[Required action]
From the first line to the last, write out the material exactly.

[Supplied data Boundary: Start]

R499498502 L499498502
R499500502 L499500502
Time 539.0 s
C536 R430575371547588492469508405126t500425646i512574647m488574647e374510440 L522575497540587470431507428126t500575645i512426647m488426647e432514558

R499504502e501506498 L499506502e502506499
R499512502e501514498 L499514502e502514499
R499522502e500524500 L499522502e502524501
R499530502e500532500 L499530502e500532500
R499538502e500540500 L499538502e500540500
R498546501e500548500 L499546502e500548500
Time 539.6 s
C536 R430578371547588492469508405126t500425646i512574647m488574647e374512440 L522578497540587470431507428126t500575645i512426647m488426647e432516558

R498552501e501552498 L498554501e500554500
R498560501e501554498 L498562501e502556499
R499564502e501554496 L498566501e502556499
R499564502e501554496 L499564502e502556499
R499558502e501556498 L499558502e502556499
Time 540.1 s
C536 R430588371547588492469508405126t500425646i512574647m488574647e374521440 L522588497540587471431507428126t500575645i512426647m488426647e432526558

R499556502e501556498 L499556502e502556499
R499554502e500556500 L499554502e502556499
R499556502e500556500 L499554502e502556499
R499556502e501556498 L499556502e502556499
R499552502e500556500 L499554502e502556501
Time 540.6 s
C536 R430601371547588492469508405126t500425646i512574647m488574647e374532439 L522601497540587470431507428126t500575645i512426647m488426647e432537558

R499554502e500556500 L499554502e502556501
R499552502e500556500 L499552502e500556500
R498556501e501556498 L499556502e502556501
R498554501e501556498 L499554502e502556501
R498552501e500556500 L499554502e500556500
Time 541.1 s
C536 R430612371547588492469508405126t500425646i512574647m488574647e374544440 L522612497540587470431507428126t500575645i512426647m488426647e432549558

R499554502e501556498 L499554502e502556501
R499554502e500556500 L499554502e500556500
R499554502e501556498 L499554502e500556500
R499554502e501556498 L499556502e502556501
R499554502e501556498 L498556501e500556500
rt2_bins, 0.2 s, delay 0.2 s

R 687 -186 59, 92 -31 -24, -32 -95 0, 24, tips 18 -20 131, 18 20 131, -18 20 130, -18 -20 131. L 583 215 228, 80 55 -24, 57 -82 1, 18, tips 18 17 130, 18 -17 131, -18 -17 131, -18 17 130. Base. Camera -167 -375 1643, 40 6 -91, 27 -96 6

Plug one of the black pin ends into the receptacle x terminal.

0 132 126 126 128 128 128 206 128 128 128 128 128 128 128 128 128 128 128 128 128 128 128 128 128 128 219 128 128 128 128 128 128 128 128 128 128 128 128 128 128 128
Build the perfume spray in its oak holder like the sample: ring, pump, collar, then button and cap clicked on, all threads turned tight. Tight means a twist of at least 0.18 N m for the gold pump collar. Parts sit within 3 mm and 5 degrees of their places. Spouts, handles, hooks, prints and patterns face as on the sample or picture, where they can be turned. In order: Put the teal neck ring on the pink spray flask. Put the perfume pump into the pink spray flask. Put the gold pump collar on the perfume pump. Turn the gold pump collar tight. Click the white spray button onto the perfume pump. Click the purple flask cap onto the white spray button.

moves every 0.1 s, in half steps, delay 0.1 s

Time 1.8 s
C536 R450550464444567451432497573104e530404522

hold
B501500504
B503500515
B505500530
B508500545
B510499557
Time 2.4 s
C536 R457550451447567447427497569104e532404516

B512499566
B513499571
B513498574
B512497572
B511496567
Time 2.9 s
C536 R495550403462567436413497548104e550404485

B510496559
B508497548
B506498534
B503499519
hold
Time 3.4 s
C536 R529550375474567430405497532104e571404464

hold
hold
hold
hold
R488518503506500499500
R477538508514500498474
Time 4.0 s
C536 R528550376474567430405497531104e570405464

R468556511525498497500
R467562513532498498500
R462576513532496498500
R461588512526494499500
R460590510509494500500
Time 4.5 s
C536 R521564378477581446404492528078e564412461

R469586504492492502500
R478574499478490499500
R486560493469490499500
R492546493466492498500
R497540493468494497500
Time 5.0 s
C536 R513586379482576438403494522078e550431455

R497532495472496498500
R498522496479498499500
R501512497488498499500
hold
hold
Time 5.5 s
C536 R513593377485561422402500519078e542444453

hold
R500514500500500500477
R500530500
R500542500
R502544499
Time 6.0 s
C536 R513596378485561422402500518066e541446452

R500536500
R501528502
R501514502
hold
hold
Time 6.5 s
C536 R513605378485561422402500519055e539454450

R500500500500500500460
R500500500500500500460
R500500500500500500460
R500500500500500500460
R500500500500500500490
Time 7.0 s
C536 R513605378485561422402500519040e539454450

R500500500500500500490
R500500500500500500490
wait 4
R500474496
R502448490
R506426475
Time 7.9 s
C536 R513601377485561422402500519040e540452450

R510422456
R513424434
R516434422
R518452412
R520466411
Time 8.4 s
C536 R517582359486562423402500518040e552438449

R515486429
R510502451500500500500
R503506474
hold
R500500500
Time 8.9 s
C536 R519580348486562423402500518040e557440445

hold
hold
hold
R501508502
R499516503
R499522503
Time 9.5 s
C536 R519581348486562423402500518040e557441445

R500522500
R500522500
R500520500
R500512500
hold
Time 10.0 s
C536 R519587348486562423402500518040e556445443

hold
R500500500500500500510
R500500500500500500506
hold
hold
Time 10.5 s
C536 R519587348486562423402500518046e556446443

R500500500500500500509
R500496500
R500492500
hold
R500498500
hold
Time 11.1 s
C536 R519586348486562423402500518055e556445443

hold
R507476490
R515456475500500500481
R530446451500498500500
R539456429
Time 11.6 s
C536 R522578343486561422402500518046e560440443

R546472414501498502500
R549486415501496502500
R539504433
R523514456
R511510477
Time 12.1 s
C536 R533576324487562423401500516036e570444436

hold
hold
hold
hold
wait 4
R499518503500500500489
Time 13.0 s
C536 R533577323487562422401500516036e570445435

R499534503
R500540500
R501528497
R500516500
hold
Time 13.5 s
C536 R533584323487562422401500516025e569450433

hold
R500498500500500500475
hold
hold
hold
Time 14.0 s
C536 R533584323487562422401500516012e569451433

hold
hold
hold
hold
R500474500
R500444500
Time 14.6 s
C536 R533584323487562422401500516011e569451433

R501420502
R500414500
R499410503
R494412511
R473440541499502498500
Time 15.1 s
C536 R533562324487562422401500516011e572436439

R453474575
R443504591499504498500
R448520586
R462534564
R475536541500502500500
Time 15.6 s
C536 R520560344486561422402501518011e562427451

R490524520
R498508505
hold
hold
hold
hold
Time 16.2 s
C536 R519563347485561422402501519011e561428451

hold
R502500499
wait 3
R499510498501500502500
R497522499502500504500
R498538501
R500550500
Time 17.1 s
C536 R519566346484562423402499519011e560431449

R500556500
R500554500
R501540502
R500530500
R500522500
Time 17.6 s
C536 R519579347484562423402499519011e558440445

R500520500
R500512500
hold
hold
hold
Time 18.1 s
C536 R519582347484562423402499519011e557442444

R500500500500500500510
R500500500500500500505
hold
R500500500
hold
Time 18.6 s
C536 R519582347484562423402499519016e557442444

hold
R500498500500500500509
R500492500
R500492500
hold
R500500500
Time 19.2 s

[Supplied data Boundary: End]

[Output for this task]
R499498502 L499498502
R499500502 L499500502
Time 539.0 s
C536 R430575371547588492469508405126t500425646i512574647m488574647e374510440 L522575497540587470431507428126t500575645i512426647m488426647e432514558

R499504502e501506498 L499506502e502506499
R499512502e501514498 L499514502e502514499
R499522502e500524500 L499522502e502524501
R499530502e500532500 L499530502e500532500
R499538502e500540500 L499538502e500540500
R498546501e500548500 L499546502e500548500
Time 539.6 s
C536 R430578371547588492469508405126t500425646i512574647m488574647e374512440 L522578497540587470431507428126t500575645i512426647m488426647e432516558

R498552501e501552498 L498554501e500554500
R498560501e501554498 L498562501e502556499
R499564502e501554496 L498566501e502556499
R499564502e501554496 L499564502e502556499
R499558502e501556498 L499558502e502556499
Time 540.1 s
C536 R430588371547588492469508405126t500425646i512574647m488574647e374521440 L522588497540587471431507428126t500575645i512426647m488426647e432526558

R499556502e501556498 L499556502e502556499
R499554502e500556500 L499554502e502556499
R499556502e500556500 L499554502e502556499
R499556502e501556498 L499556502e502556499
R499552502e500556500 L499554502e502556501
Time 540.6 s
C536 R430601371547588492469508405126t500425646i512574647m488574647e374532439 L522601497540587470431507428126t500575645i512426647m488426647e432537558

R499554502e500556500 L499554502e502556501
R499552502e500556500 L499552502e500556500
R498556501e501556498 L499556502e502556501
R498554501e501556498 L499554502e502556501
R498552501e500556500 L499554502e500556500
Time 541.1 s
C536 R430612371547588492469508405126t500425646i512574647m488574647e374544440 L522612497540587470431507428126t500575645i512426647m488426647e432549558

R499554502e501556498 L499554502e502556501
R499554502e500556500 L499554502e500556500
R499554502e501556498 L499554502e500556500
R499554502e501556498 L499556502e502556501
R499554502e501556498 L498556501e500556500
rt2_bins, 0.2 s, delay 0.2 s

R 687 -186 59, 92 -31 -24, -32 -95 0, 24, tips 18 -20 131, 18 20 131, -18 20 130, -18 -20 131. L 583 215 228, 80 55 -24, 57 -82 1, 18, tips 18 17 130, 18 -17 131, -18 -17 131, -18 17 130. Base. Camera -167 -375 1643, 40 6 -91, 27 -96 6

Plug one of the black pin ends into the receptacle x terminal.

0 132 126 126 128 128 128 206 128 128 128 128 128 128 128 128 128 128 128 128 128 128 128 128 128 128 219 128 128 128 128 128 128 128 128 128 128 128 128 128 128 128
Build the perfume spray in its oak holder like the sample: ring, pump, collar, then button and cap clicked on, all threads turned tight. Tight means a twist of at least 0.18 N m for the gold pump collar. Parts sit within 3 mm and 5 degrees of their places. Spouts, handles, hooks, prints and patterns face as on the sample or picture, where they can be turned. In order: Put the teal neck ring on the pink spray flask. Put the perfume pump into the pink spray flask. Put the gold pump collar on the perfume pump. Turn the gold pump collar tight. Click the white spray button onto the perfume pump. Click the purple flask cap onto the white spray button.

moves every 0.1 s, in half steps, delay 0.1 s

Time 1.8 s
C536 R450550464444567451432497573104e530404522

hold
B501500504
B503500515
B505500530
B508500545
B510499557
Time 2.4 s
C536 R457550451447567447427497569104e532404516

B512499566
B513499571
B513498574
B512497572
B511496567
Time 2.9 s
C536 R495550403462567436413497548104e550404485

B510496559
B508497548
B506498534
B503499519
hold
Time 3.4 s
C536 R529550375474567430405497532104e571404464

hold
hold
hold
hold
R488518503506500499500
R477538508514500498474
Time 4.0 s
C536 R528550376474567430405497531104e570405464

R468556511525498497500
R467562513532498498500
R462576513532496498500
R461588512526494499500
R460590510509494500500
Time 4.5 s
C536 R521564378477581446404492528078e564412461

R469586504492492502500
R478574499478490499500
R486560493469490499500
R492546493466492498500
R497540493468494497500
Time 5.0 s
C536 R513586379482576438403494522078e550431455

R497532495472496498500
R498522496479498499500
R501512497488498499500
hold
hold
Time 5.5 s
C536 R513593377485561422402500519078e542444453

hold
R500514500500500500477
R500530500
R500542500
R502544499
Time 6.0 s
C536 R513596378485561422402500518066e541446452

R500536500
R501528502
R501514502
hold
hold
Time 6.5 s
C536 R513605378485561422402500519055e539454450

R500500500500500500460
R500500500500500500460
R500500500500500500460
R500500500500500500460
R500500500500500500490
Time 7.0 s
C536 R513605378485561422402500519040e539454450

R500500500500500500490
R500500500500500500490
wait 4
R500474496
R502448490
R506426475
Time 7.9 s
C536 R513601377485561422402500519040e540452450

R510422456
R513424434
R516434422
R518452412
R520466411
Time 8.4 s
C536 R517582359486562423402500518040e552438449

R515486429
R510502451500500500500
R503506474
hold
R500500500
Time 8.9 s
C536 R519580348486562423402500518040e557440445

hold
hold
hold
R501508502
R499516503
R499522503
Time 9.5 s
C536 R519581348486562423402500518040e557441445

R500522500
R500522500
R500520500
R500512500
hold
Time 10.0 s
C536 R519587348486562423402500518040e556445443

hold
R500500500500500500510
R500500500500500500506
hold
hold
Time 10.5 s
C536 R519587348486562423402500518046e556446443

R500500500500500500509
R500496500
R500492500
hold
R500498500
hold
Time 11.1 s
C536 R519586348486562423402500518055e556445443

hold
R507476490
R515456475500500500481
R530446451500498500500
R539456429
Time 11.6 s
C536 R522578343486561422402500518046e560440443

R546472414501498502500
R549486415501496502500
R539504433
R523514456
R511510477
Time 12.1 s
C536 R533576324487562423401500516036e570444436

hold
hold
hold
hold
wait 4
R499518503500500500489
Time 13.0 s
C536 R533577323487562422401500516036e570445435

R499534503
R500540500
R501528497
R500516500
hold
Time 13.5 s
C536 R533584323487562422401500516025e569450433

hold
R500498500500500500475
hold
hold
hold
Time 14.0 s
C536 R533584323487562422401500516012e569451433

hold
hold
hold
hold
R500474500
R500444500
Time 14.6 s
C536 R533584323487562422401500516011e569451433

R501420502
R500414500
R499410503
R494412511
R473440541499502498500
Time 15.1 s
C536 R533562324487562422401500516011e572436439

R453474575
R443504591499504498500
R448520586
R462534564
R475536541500502500500
Time 15.6 s
C536 R520560344486561422402501518011e562427451

R490524520
R498508505
hold
hold
hold
hold
Time 16.2 s
C536 R519563347485561422402501519011e561428451

hold
R502500499
wait 3
R499510498501500502500
R497522499502500504500
R498538501
R500550500
Time 17.1 s
C536 R519566346484562423402499519011e560431449

R500556500
R500554500
R501540502
R500530500
R500522500
Time 17.6 s
C536 R519579347484562423402499519011e558440445

R500520500
R500512500
hold
hold
hold
Time 18.1 s
C536 R519582347484562423402499519011e557442444

R500500500500500500510
R500500500500500500505
hold
R500500500
hold
Time 18.6 s
C536 R519582347484562423402499519016e557442444

hold
R500498500500500500509
R500492500
R500492500
hold
R500500500
Time 19.2 s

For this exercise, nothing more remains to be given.